Sviluppatori di software open source vs. Microsoft, GitHub e Open AI

Nel novembre 2022 veniva presentata avanti alla corte distrettuale federale di San Francisco, California, la prima class action per conto di un gruppo di creatori di software open source che anni prima, gratuitamente, avevano deciso di condividere sul database del sito hosting GitHub le loro stringhe di codice ad uso pubblico, all’unica condizione che al momento della loro copia o utilizzo venisse fatta menzione del nome dell’autore del software originale per il riconoscimento di paternità.

Tali sviluppatori, che han chiesto e ottenuto la garanzia di anonimità fino all’odierno stadio iniziale del processo, dal momento che il loro avvocato ha ricevuto minacce di morte in relazione a tale causa, sostengono che in seguito all’acquisto di GitHub da parte di Microsoft e alla creazione, in collaborazione con OpenAI, di Copilot e Codex, due sistemi di intelligenza artificiale, i loro software iniziali siano stati usati senza autorizzazione per il training delle IA che ora sarebbero in grado di creare autonomamente, su richiesta, nuovi software asseritamente copie o derivati dei primi, senza per altro riportare menzione alcuna dei creatori originari tramite la c.d. “Copyright Management Information - CMI”. Non solo: i servizi di Copilot e Codex sarebbero a pagamento, ponendo in essere un ingiusto arricchimento a beneficio delle società convenute e a discapito dei creatori “umani” che sarebbero altresì vittime della concorrenza sleale delle IA.

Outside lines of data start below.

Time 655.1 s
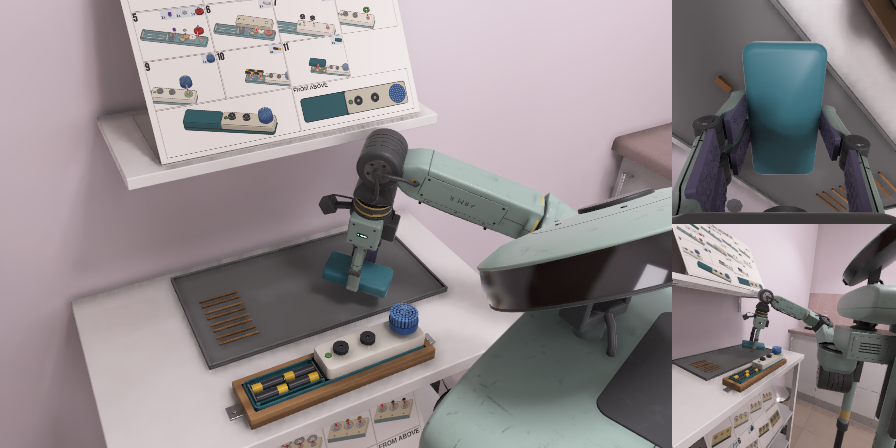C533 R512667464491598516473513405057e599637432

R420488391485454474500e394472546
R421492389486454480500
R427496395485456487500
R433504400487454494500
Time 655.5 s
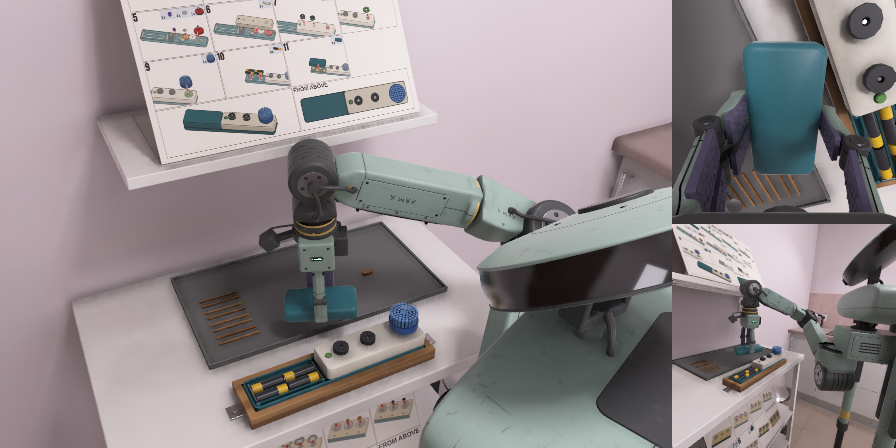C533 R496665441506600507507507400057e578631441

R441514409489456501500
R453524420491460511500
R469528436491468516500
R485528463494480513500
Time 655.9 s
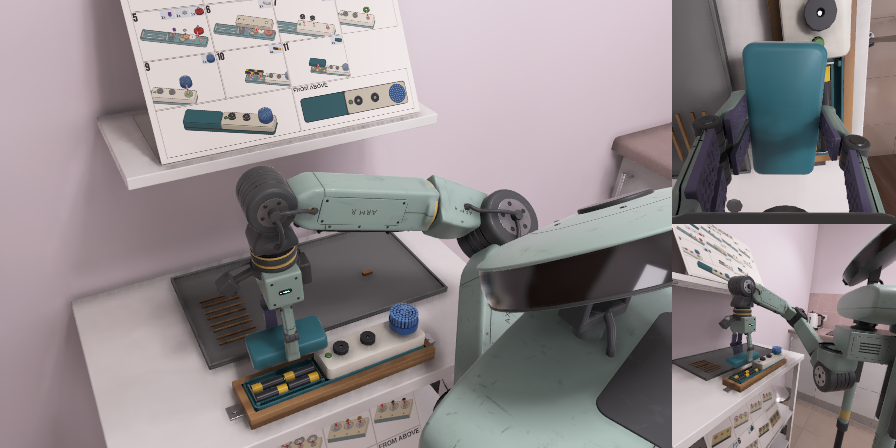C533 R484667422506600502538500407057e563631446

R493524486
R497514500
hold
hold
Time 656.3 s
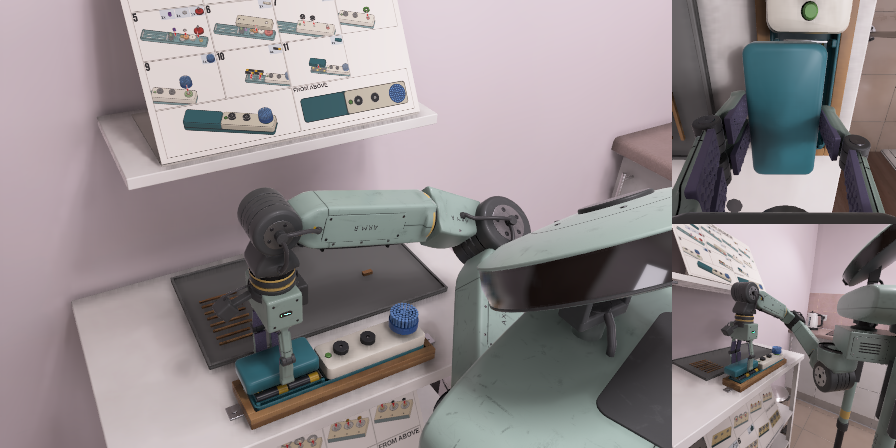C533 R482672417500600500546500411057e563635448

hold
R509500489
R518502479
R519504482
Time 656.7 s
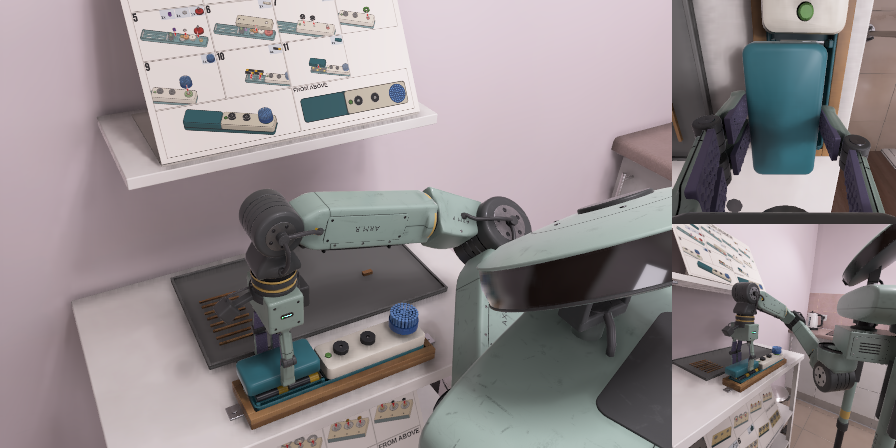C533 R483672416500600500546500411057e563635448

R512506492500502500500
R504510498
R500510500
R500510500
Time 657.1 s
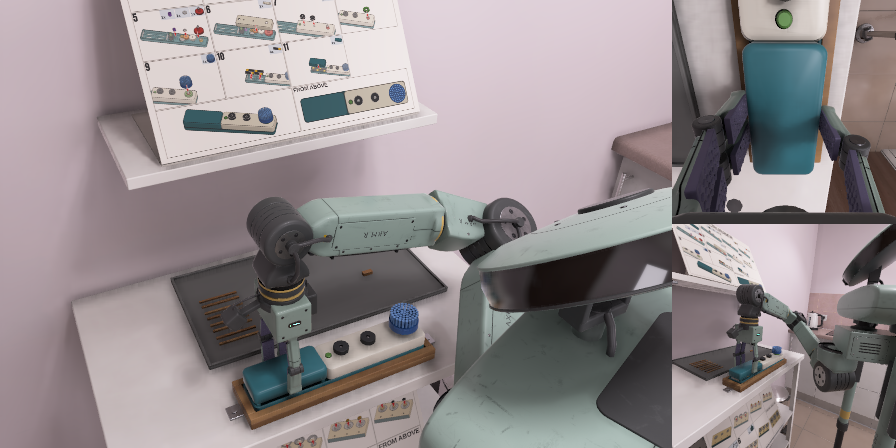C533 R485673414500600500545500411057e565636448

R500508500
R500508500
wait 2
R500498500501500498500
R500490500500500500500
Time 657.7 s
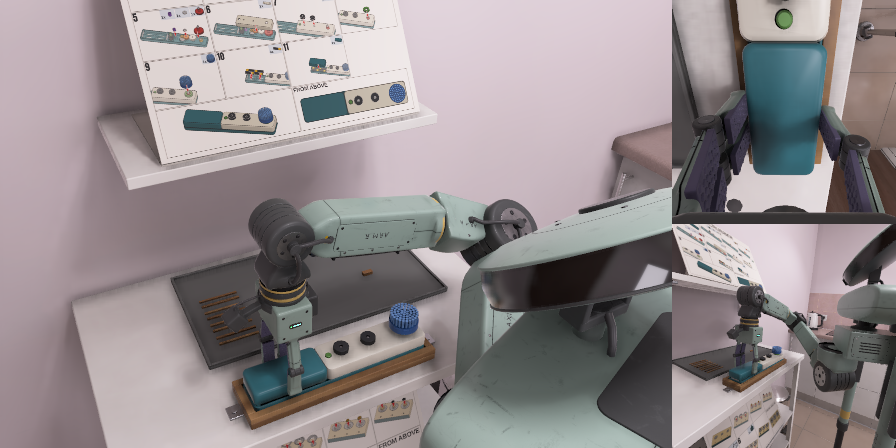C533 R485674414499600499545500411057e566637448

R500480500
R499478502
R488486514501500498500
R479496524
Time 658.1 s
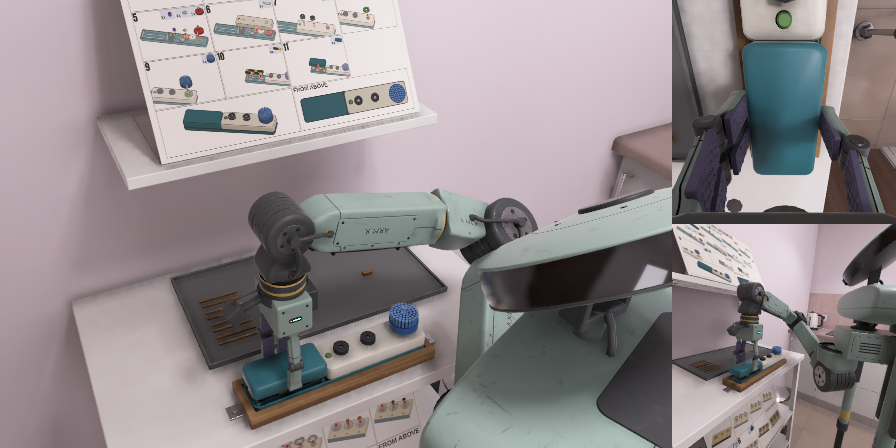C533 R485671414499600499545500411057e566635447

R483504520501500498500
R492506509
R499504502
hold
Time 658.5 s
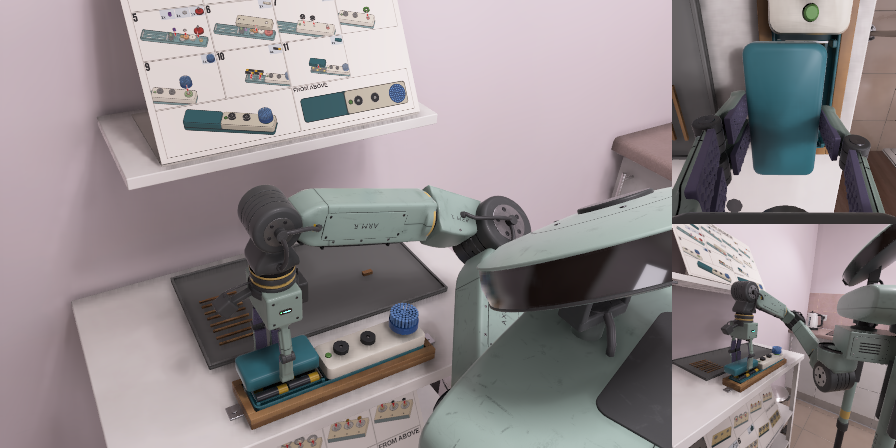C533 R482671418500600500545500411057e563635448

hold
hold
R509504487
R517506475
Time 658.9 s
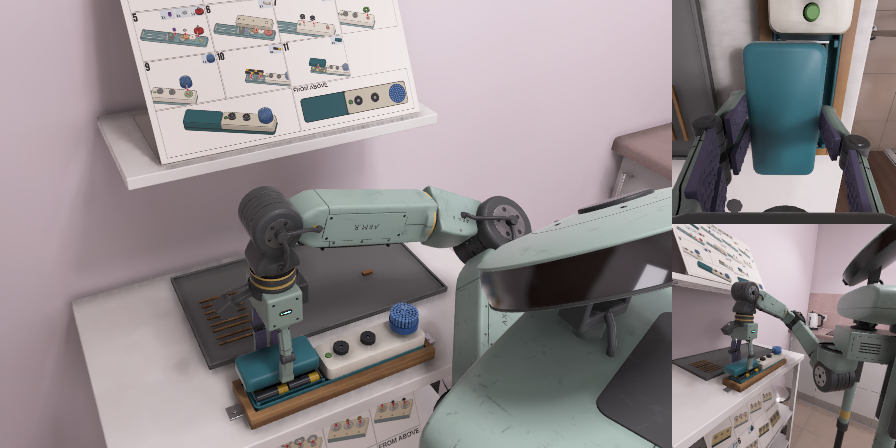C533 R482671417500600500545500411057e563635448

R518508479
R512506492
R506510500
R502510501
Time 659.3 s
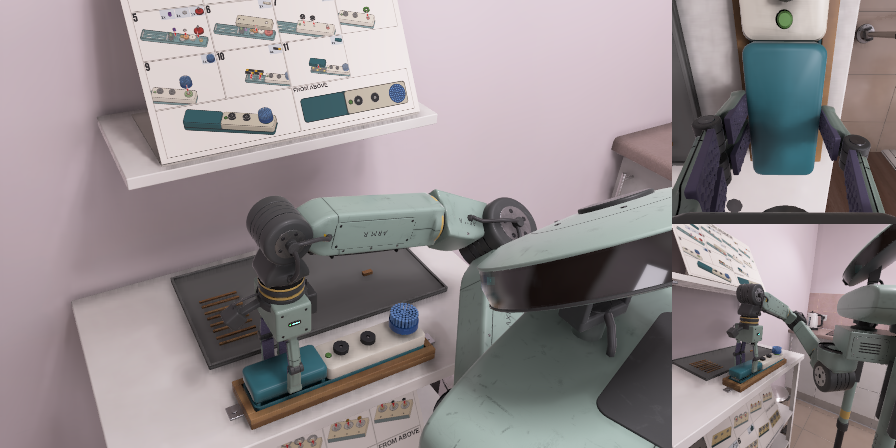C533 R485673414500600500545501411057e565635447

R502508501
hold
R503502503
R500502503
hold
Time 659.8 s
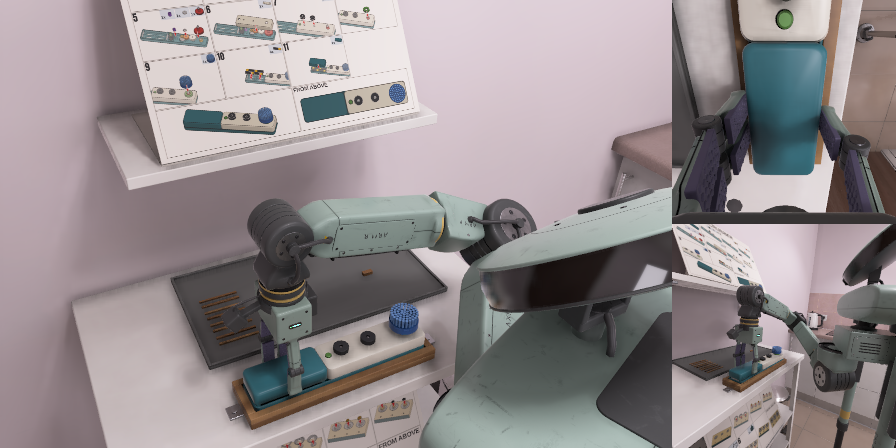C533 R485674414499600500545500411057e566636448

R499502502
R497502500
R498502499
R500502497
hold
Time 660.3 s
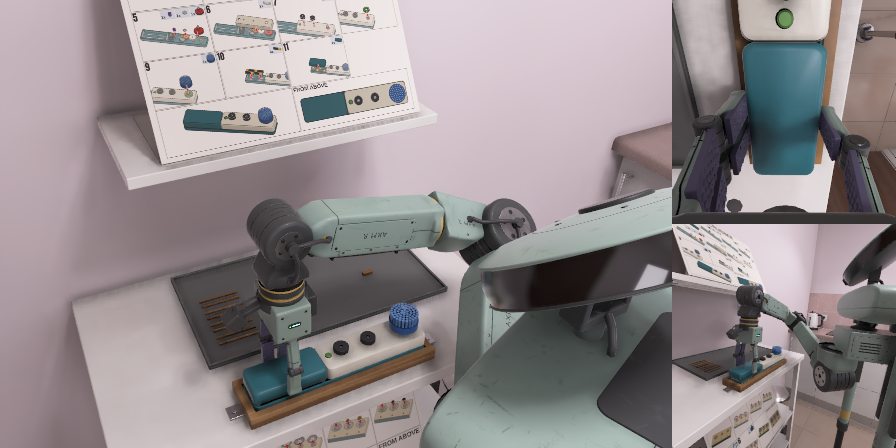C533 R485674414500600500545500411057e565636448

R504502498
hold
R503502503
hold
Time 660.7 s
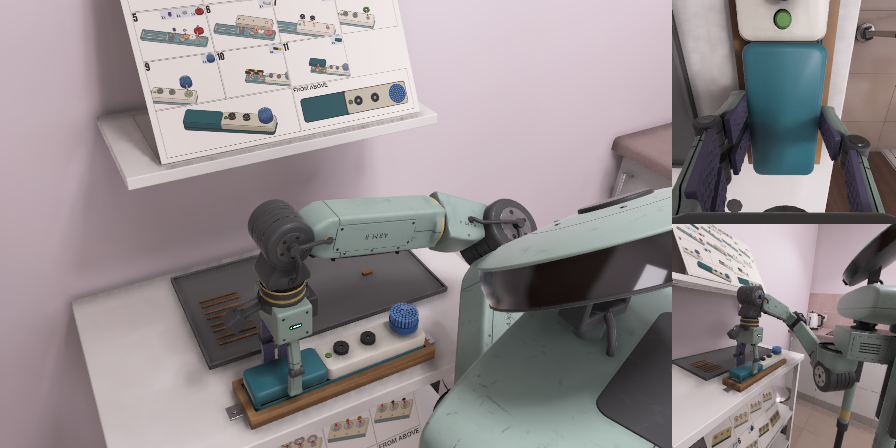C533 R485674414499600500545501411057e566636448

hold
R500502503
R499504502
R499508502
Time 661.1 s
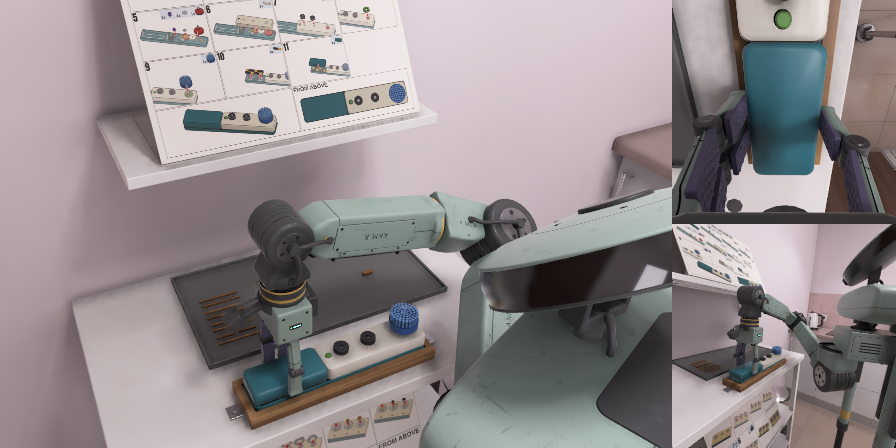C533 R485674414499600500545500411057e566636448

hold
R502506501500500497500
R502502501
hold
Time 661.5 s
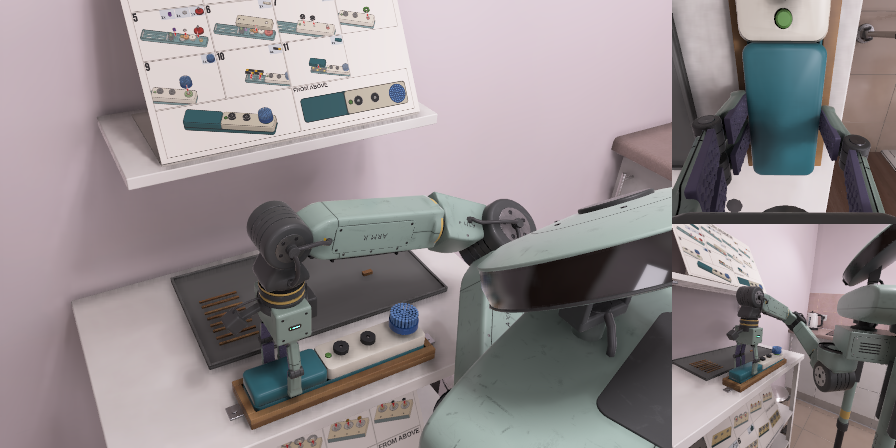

La posizione dei colossi americani convenuti sembra però marmorea: chiedono il rigetto del caso perché il database di GitHub era pubblicamente disponibile affinchè tutti potessero imparare, incluse le IA; inoltre i termini di servizio di GitHub, accettati dagli sviluppatori al momento della condivisione dei loro codici, prevedeva la concessione di una licenza gratuita e non esclusiva a GitHub – rectius di Microsoft – per usare, riprodurre, archiviare e condividere i contenuti caricati ai fini dei servizi offerti da GitHub, che ora includono anche Copilot. In ultimo, per quanto qui di interesse, le violazioni degli artt. 1201-1205 del Digital Millennium Copyright Act (DMCA), a tutela della circonvenzione di misure tecnologiche per la tutela del copyright, non sarebbero state violate perché gli attori non avrebbero dimostrato che le IA nei loro output riproducano copia o derivazione delle opere originarie e pertanto, non essendo copie, non dovrebbero riportare i CMI.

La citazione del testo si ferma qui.